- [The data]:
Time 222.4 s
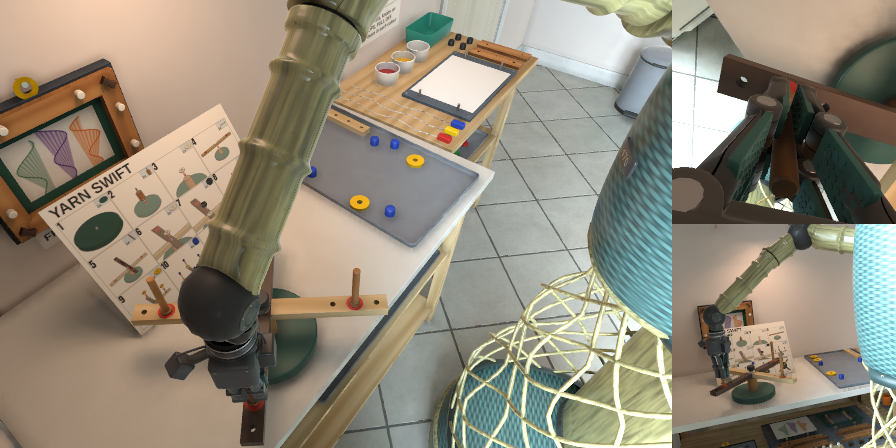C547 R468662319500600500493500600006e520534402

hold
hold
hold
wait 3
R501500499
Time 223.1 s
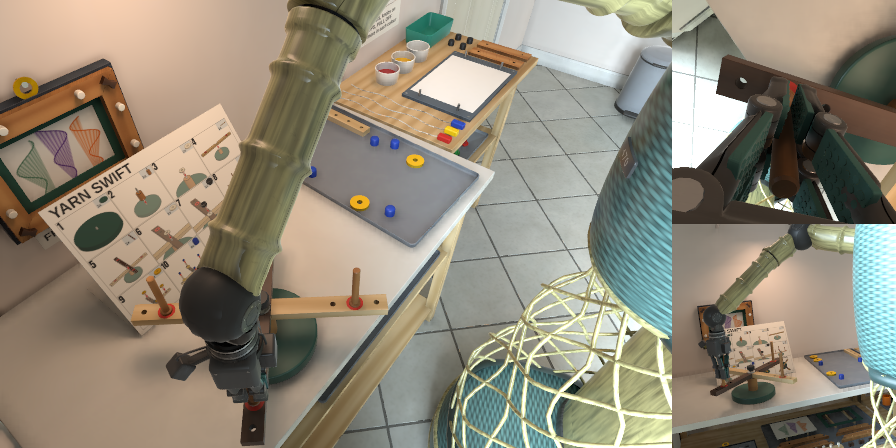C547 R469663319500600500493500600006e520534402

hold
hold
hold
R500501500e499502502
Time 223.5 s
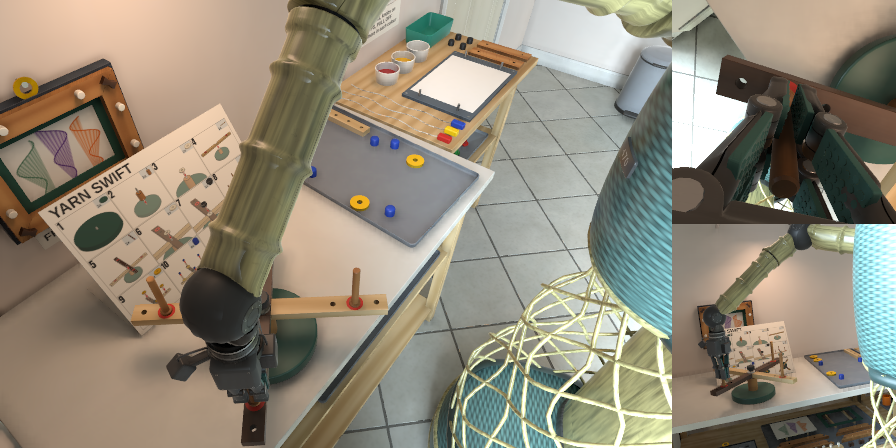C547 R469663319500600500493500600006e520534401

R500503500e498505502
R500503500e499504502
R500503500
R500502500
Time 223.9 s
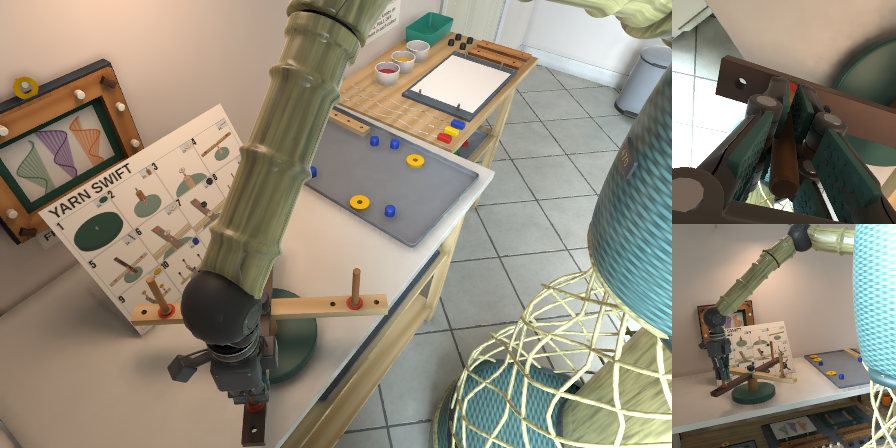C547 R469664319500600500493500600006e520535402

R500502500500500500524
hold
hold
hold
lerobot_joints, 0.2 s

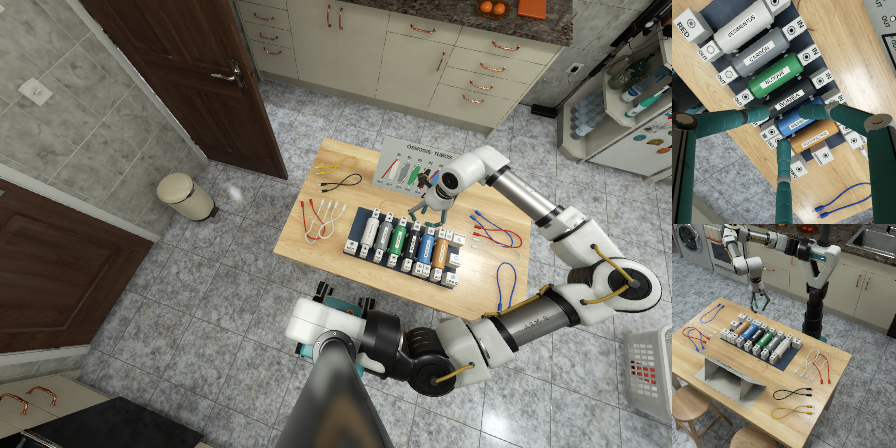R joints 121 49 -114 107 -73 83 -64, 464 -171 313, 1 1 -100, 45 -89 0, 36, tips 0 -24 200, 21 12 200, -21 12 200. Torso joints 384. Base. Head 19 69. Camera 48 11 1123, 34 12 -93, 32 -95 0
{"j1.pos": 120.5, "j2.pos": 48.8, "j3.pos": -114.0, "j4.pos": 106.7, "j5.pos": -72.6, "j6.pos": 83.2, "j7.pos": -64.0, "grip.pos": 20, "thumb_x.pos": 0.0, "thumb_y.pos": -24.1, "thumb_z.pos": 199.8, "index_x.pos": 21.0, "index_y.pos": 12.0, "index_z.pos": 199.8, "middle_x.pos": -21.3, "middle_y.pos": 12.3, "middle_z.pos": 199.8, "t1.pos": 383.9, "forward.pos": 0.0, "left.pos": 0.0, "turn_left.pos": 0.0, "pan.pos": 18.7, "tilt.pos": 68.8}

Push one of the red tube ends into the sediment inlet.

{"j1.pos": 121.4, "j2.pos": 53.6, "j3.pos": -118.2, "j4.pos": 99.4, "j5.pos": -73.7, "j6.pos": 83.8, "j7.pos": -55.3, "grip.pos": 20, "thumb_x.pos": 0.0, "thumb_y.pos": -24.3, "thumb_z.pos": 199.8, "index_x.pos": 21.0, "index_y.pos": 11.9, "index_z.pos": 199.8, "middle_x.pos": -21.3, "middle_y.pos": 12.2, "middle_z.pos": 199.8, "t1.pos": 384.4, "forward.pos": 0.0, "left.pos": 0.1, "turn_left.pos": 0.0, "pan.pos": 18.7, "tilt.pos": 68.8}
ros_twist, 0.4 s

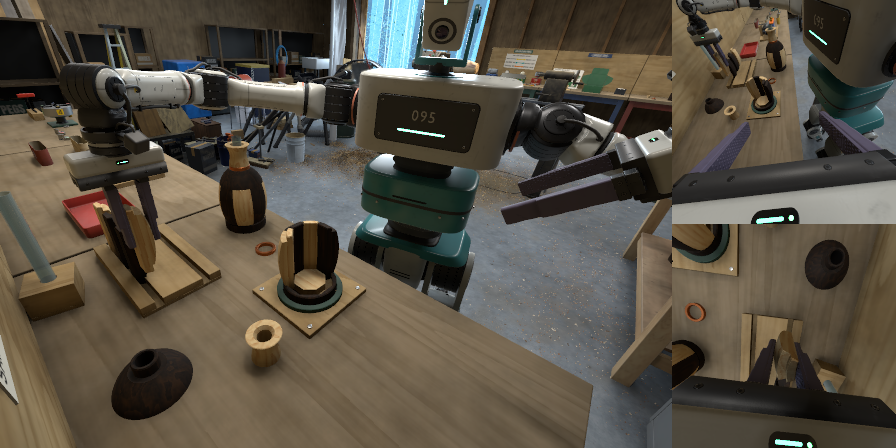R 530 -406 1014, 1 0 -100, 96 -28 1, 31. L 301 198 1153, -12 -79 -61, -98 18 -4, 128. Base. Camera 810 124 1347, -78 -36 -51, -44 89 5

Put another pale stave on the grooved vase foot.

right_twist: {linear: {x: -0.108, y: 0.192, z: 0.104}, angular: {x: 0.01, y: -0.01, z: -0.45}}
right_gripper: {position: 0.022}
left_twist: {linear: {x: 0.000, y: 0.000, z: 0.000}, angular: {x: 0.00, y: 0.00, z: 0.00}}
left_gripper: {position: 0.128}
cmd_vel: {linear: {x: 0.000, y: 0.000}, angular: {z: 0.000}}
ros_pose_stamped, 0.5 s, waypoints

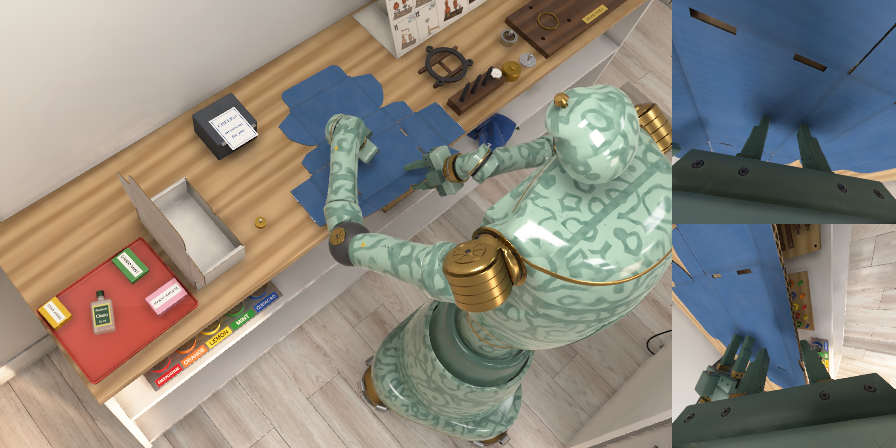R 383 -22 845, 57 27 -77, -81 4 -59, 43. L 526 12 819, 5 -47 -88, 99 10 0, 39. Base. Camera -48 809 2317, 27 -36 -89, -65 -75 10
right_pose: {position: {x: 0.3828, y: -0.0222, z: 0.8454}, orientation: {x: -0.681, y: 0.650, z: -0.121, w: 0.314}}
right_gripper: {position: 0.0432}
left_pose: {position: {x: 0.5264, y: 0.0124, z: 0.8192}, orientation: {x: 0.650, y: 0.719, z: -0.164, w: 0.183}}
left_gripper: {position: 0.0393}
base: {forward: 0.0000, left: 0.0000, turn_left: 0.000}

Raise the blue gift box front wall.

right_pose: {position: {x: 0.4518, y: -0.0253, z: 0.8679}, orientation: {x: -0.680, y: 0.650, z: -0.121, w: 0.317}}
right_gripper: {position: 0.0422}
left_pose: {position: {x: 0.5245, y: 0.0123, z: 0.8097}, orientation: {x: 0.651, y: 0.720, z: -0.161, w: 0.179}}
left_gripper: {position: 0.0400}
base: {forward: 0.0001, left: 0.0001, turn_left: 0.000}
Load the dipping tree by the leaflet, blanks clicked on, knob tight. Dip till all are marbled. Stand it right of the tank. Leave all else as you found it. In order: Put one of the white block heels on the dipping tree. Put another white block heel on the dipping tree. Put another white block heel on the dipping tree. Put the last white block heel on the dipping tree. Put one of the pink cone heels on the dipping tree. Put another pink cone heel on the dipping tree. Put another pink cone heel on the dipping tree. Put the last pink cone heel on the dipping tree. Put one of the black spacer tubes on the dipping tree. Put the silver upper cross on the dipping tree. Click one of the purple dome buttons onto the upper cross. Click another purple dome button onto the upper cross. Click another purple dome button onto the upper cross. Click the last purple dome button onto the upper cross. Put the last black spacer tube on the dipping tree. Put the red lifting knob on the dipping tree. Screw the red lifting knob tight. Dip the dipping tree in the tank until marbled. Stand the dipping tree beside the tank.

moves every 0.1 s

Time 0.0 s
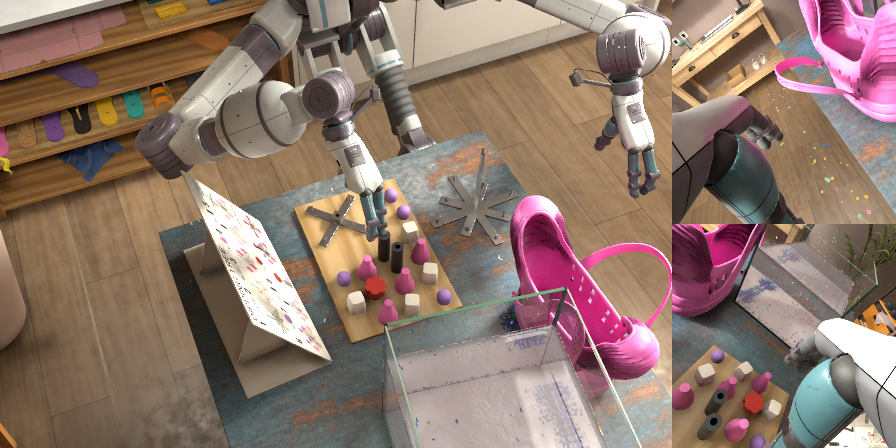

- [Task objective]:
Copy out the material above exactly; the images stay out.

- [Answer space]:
Time 222.4 s
C547 R468662319500600500493500600006e520534402

hold
hold
hold
wait 3
R501500499
Time 223.1 s
C547 R469663319500600500493500600006e520534402

hold
hold
hold
R500501500e499502502
Time 223.5 s
C547 R469663319500600500493500600006e520534401

R500503500e498505502
R500503500e499504502
R500503500
R500502500
Time 223.9 s
C547 R469664319500600500493500600006e520535402

R500502500500500500524
hold
hold
hold
lerobot_joints, 0.2 s

R joints 121 49 -114 107 -73 83 -64, 464 -171 313, 1 1 -100, 45 -89 0, 36, tips 0 -24 200, 21 12 200, -21 12 200. Torso joints 384. Base. Head 19 69. Camera 48 11 1123, 34 12 -93, 32 -95 0
{"j1.pos": 120.5, "j2.pos": 48.8, "j3.pos": -114.0, "j4.pos": 106.7, "j5.pos": -72.6, "j6.pos": 83.2, "j7.pos": -64.0, "grip.pos": 20, "thumb_x.pos": 0.0, "thumb_y.pos": -24.1, "thumb_z.pos": 199.8, "index_x.pos": 21.0, "index_y.pos": 12.0, "index_z.pos": 199.8, "middle_x.pos": -21.3, "middle_y.pos": 12.3, "middle_z.pos": 199.8, "t1.pos": 383.9, "forward.pos": 0.0, "left.pos": 0.0, "turn_left.pos": 0.0, "pan.pos": 18.7, "tilt.pos": 68.8}

Push one of the red tube ends into the sediment inlet.

{"j1.pos": 121.4, "j2.pos": 53.6, "j3.pos": -118.2, "j4.pos": 99.4, "j5.pos": -73.7, "j6.pos": 83.8, "j7.pos": -55.3, "grip.pos": 20, "thumb_x.pos": 0.0, "thumb_y.pos": -24.3, "thumb_z.pos": 199.8, "index_x.pos": 21.0, "index_y.pos": 11.9, "index_z.pos": 199.8, "middle_x.pos": -21.3, "middle_y.pos": 12.2, "middle_z.pos": 199.8, "t1.pos": 384.4, "forward.pos": 0.0, "left.pos": 0.1, "turn_left.pos": 0.0, "pan.pos": 18.7, "tilt.pos": 68.8}
ros_twist, 0.4 s

R 530 -406 1014, 1 0 -100, 96 -28 1, 31. L 301 198 1153, -12 -79 -61, -98 18 -4, 128. Base. Camera 810 124 1347, -78 -36 -51, -44 89 5

Put another pale stave on the grooved vase foot.

right_twist: {linear: {x: -0.108, y: 0.192, z: 0.104}, angular: {x: 0.01, y: -0.01, z: -0.45}}
right_gripper: {position: 0.022}
left_twist: {linear: {x: 0.000, y: 0.000, z: 0.000}, angular: {x: 0.00, y: 0.00, z: 0.00}}
left_gripper: {position: 0.128}
cmd_vel: {linear: {x: 0.000, y: 0.000}, angular: {z: 0.000}}
ros_pose_stamped, 0.5 s, waypoints

R 383 -22 845, 57 27 -77, -81 4 -59, 43. L 526 12 819, 5 -47 -88, 99 10 0, 39. Base. Camera -48 809 2317, 27 -36 -89, -65 -75 10
right_pose: {position: {x: 0.3828, y: -0.0222, z: 0.8454}, orientation: {x: -0.681, y: 0.650, z: -0.121, w: 0.314}}
right_gripper: {position: 0.0432}
left_pose: {position: {x: 0.5264, y: 0.0124, z: 0.8192}, orientation: {x: 0.650, y: 0.719, z: -0.164, w: 0.183}}
left_gripper: {position: 0.0393}
base: {forward: 0.0000, left: 0.0000, turn_left: 0.000}

Raise the blue gift box front wall.

right_pose: {position: {x: 0.4518, y: -0.0253, z: 0.8679}, orientation: {x: -0.680, y: 0.650, z: -0.121, w: 0.317}}
right_gripper: {position: 0.0422}
left_pose: {position: {x: 0.5245, y: 0.0123, z: 0.8097}, orientation: {x: 0.651, y: 0.720, z: -0.161, w: 0.179}}
left_gripper: {position: 0.0400}
base: {forward: 0.0001, left: 0.0001, turn_left: 0.000}
Load the dipping tree by the leaflet, blanks clicked on, knob tight. Dip till all are marbled. Stand it right of the tank. Leave all else as you found it. In order: Put one of the white block heels on the dipping tree. Put another white block heel on the dipping tree. Put another white block heel on the dipping tree. Put the last white block heel on the dipping tree. Put one of the pink cone heels on the dipping tree. Put another pink cone heel on the dipping tree. Put another pink cone heel on the dipping tree. Put the last pink cone heel on the dipping tree. Put one of the black spacer tubes on the dipping tree. Put the silver upper cross on the dipping tree. Click one of the purple dome buttons onto the upper cross. Click another purple dome button onto the upper cross. Click another purple dome button onto the upper cross. Click the last purple dome button onto the upper cross. Put the last black spacer tube on the dipping tree. Put the red lifting knob on the dipping tree. Screw the red lifting knob tight. Dip the dipping tree in the tank until marbled. Stand the dipping tree beside the tank.

moves every 0.1 s

Time 0.0 s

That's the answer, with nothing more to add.